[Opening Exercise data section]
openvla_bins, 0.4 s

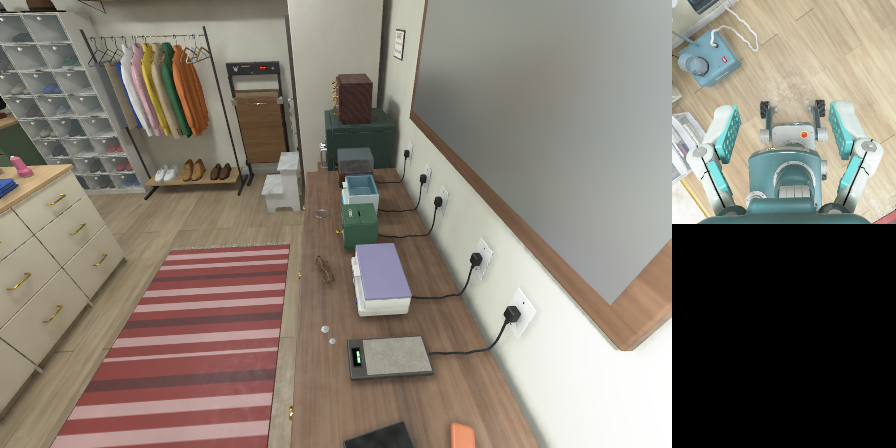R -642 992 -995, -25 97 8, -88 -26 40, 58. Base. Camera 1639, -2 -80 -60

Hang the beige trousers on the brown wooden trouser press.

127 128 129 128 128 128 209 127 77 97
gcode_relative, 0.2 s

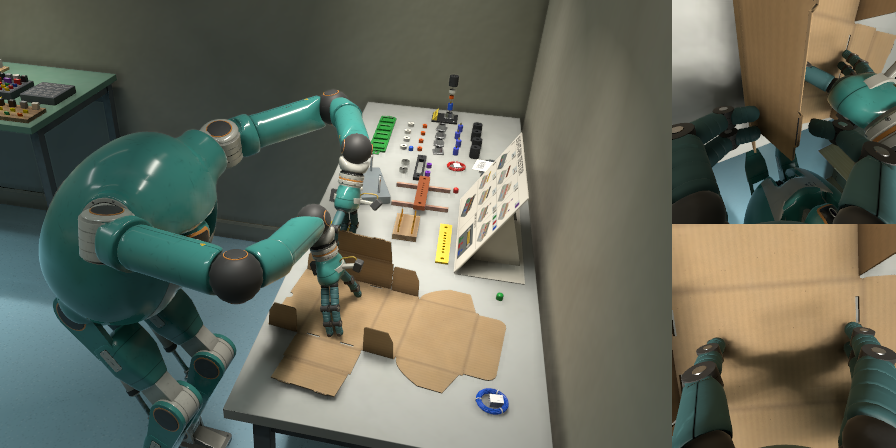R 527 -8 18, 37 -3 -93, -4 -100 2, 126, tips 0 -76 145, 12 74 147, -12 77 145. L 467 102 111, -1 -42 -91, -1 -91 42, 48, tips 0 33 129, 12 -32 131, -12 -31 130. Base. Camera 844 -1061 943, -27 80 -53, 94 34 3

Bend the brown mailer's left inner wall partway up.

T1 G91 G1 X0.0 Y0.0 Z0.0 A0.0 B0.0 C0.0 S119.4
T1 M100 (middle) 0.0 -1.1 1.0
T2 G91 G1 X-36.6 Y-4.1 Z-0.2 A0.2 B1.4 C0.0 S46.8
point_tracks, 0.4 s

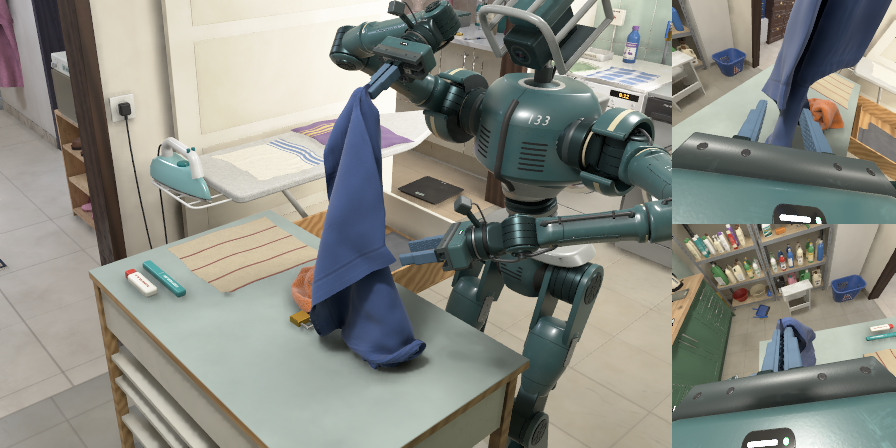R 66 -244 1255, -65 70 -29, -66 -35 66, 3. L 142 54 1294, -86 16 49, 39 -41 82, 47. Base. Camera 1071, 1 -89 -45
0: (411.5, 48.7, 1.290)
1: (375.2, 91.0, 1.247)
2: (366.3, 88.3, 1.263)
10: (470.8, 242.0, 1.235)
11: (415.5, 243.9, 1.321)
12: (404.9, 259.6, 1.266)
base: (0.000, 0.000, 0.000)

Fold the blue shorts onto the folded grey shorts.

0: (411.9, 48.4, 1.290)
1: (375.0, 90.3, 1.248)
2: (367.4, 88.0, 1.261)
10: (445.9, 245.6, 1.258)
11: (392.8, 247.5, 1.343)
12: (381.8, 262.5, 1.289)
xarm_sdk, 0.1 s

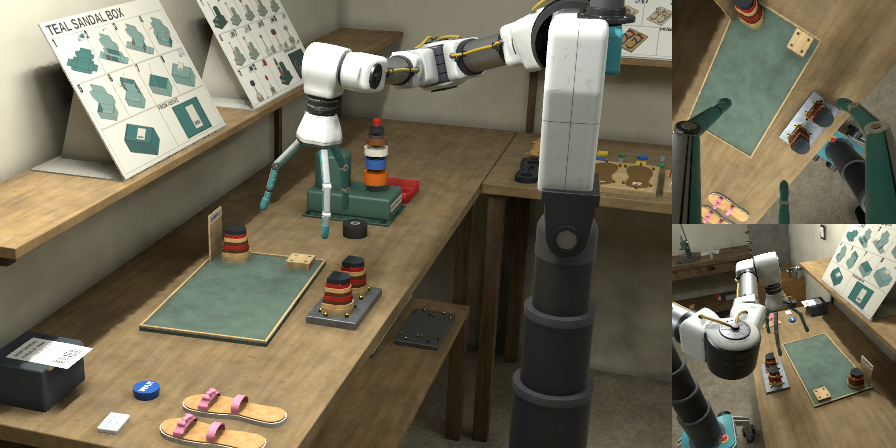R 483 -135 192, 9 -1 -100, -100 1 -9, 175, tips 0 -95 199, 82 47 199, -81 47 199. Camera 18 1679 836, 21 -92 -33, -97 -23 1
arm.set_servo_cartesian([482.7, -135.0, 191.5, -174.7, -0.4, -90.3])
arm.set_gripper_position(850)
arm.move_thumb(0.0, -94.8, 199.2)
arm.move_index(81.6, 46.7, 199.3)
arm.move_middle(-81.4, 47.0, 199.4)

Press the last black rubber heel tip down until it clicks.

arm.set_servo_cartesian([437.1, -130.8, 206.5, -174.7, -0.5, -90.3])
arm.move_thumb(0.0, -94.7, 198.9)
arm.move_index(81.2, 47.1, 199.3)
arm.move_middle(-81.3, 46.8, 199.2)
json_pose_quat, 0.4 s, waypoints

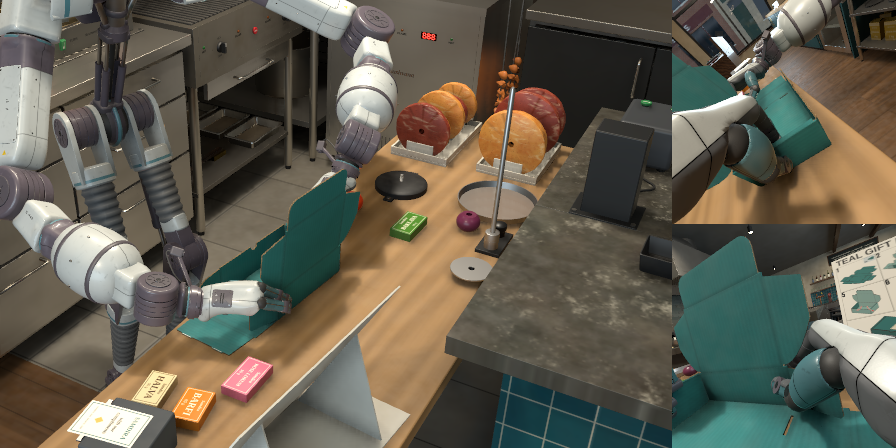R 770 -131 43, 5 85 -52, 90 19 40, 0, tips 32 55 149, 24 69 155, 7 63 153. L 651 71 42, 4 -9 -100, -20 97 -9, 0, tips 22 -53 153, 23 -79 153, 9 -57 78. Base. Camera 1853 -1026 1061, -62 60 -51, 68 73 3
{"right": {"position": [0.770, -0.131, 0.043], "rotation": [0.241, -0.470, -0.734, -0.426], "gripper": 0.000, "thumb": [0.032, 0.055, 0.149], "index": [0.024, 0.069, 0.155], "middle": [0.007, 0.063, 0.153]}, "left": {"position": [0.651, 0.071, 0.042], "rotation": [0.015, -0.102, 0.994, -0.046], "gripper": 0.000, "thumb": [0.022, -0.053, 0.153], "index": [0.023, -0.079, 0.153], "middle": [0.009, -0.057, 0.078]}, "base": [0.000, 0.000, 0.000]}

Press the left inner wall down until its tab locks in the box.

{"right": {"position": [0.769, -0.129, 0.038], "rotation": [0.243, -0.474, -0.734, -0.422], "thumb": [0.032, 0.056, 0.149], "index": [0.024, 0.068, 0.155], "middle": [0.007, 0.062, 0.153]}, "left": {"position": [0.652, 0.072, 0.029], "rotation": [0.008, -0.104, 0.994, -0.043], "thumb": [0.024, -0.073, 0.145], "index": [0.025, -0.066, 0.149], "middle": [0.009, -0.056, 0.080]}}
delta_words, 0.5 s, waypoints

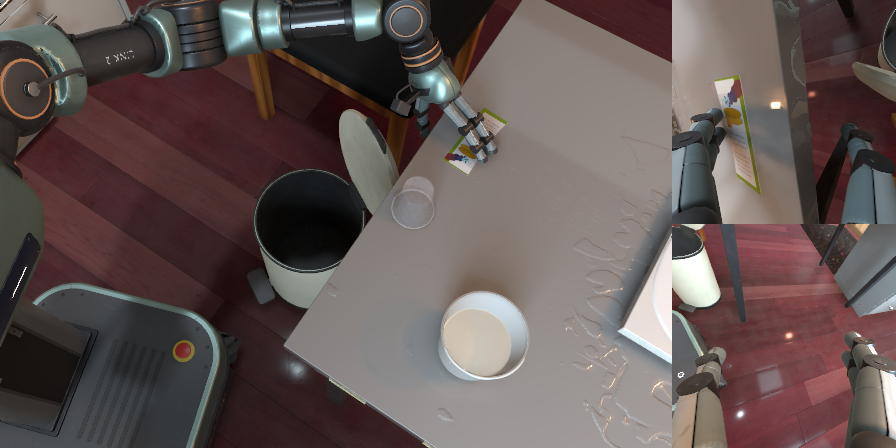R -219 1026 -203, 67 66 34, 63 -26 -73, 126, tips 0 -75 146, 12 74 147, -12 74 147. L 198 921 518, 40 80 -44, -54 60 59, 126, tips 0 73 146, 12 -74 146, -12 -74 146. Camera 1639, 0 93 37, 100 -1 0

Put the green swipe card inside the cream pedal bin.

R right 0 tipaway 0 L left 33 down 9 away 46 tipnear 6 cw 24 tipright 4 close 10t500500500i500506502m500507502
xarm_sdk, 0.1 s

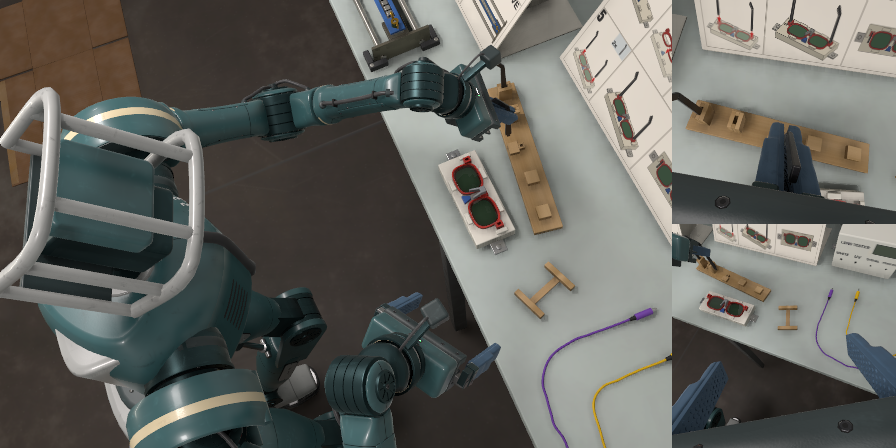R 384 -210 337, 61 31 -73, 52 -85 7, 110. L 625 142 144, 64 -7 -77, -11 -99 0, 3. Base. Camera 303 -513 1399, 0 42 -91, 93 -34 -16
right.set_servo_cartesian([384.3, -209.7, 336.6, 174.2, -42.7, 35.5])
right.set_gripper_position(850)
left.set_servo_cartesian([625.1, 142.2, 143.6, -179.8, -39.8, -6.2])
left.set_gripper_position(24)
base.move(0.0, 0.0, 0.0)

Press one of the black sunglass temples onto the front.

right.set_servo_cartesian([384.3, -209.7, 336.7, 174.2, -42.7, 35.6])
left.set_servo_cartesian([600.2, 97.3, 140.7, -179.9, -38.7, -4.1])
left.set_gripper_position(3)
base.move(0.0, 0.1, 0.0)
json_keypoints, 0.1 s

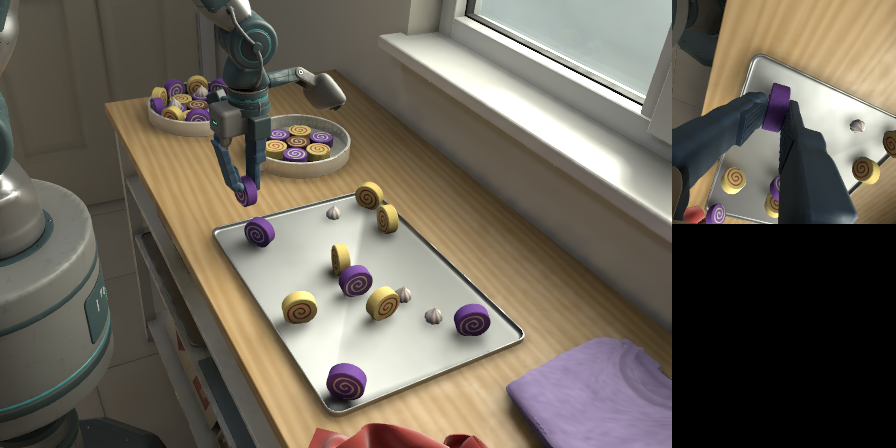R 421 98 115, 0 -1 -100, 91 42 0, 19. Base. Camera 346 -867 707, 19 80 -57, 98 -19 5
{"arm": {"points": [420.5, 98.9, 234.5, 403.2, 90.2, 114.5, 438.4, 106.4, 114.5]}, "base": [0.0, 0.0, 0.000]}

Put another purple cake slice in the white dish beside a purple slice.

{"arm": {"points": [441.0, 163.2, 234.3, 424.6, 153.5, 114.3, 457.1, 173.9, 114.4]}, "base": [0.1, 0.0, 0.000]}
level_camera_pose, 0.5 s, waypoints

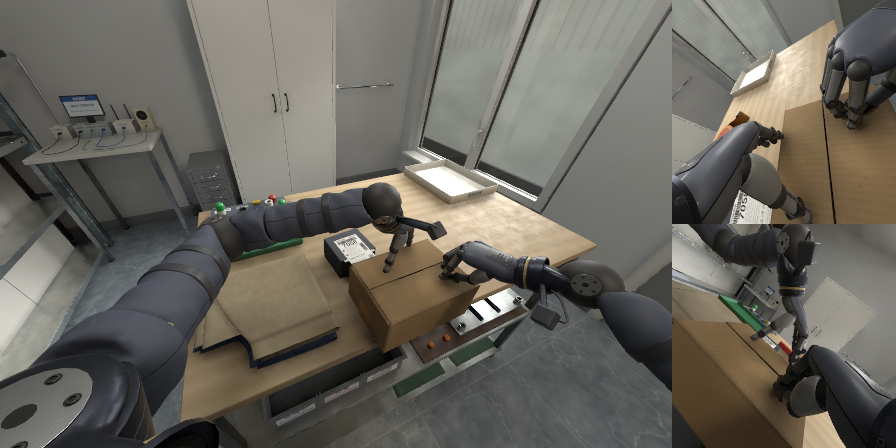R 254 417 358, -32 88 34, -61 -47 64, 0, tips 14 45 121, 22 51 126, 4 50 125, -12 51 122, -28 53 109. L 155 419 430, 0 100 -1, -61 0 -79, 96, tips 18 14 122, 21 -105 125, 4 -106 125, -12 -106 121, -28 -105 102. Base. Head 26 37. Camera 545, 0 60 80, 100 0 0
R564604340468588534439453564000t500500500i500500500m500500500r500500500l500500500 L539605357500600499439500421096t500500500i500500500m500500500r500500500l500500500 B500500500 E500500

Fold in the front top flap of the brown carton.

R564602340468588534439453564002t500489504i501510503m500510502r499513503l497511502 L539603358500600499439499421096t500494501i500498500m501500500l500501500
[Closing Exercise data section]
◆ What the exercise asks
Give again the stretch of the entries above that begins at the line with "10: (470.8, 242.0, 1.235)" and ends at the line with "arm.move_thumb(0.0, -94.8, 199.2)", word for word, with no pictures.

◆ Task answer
10: (470.8, 242.0, 1.235)
11: (415.5, 243.9, 1.321)
12: (404.9, 259.6, 1.266)
base: (0.000, 0.000, 0.000)

Fold the blue shorts onto the folded grey shorts.

0: (411.9, 48.4, 1.290)
1: (375.0, 90.3, 1.248)
2: (367.4, 88.0, 1.261)
10: (445.9, 245.6, 1.258)
11: (392.8, 247.5, 1.343)
12: (381.8, 262.5, 1.289)
xarm_sdk, 0.1 s

R 483 -135 192, 9 -1 -100, -100 1 -9, 175, tips 0 -95 199, 82 47 199, -81 47 199. Camera 18 1679 836, 21 -92 -33, -97 -23 1
arm.set_servo_cartesian([482.7, -135.0, 191.5, -174.7, -0.4, -90.3])
arm.set_gripper_position(850)
arm.move_thumb(0.0, -94.8, 199.2)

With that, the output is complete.